Netgate Discussion Forum
    • Categories
    • Recent
    • Tags
    • Popular
    • Users
    • Search
    • Register
    • Login

    Voucher Length

    Scheduled Pinned Locked Moved Captive Portal
    44 Posts 18 Posters 51.5k Views
    Loading More Posts
    • Oldest to Newest
    • Newest to Oldest
    • Most Votes
    Reply
    • Reply as topic
    Log in to reply
    This topic has been deleted. Only users with topic management privileges can see it.
    • D
      dirkche
      last edited by

      Aaaaah i see

      reads the previously generated private key and writes a matching public key into the file key.public.  So use the shell command cat (or more) to display the contents of the appropriate key file, copy the contents of the key file into the paste buffer then paste it into the appropriate field in the voucher configuration page.

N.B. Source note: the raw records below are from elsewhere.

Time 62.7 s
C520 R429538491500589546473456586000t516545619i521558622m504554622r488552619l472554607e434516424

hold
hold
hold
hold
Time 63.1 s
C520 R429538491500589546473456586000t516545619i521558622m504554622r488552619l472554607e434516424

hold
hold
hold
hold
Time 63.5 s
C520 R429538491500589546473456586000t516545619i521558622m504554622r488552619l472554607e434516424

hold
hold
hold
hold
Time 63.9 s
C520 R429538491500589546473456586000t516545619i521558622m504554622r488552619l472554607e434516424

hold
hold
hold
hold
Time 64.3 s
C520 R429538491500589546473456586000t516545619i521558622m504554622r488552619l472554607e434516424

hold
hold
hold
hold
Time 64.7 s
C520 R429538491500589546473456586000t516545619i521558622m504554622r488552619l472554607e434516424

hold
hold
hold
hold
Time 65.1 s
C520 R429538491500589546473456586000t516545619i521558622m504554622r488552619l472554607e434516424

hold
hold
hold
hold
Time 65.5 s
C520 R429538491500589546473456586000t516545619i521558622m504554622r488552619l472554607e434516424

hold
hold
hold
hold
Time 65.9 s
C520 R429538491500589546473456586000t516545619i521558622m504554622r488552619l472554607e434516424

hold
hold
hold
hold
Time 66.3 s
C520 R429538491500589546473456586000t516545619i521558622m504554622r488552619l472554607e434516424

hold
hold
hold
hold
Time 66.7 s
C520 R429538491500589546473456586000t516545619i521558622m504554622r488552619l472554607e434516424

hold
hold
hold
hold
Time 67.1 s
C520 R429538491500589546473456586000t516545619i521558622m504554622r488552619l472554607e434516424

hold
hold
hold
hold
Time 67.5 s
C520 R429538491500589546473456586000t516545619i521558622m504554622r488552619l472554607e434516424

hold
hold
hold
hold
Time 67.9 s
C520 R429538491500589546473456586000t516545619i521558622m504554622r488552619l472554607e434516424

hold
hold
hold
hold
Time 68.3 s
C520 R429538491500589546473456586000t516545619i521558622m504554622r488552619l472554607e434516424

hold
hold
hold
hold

      Copy and paste is recommended here so avoid making errors in manually copying the key to the voucher configuration page.

      I missed this step :-/

      EDIT: I think the problem is, that my command shell will not properly work
      executing openssl genrsa 31 > key.private will just write this:
      $ openssl genrsa 31 > key.private

      2#EDIT:
      ok cat key.private shows a key but cat key.public not after 1min cat key.private also dont works.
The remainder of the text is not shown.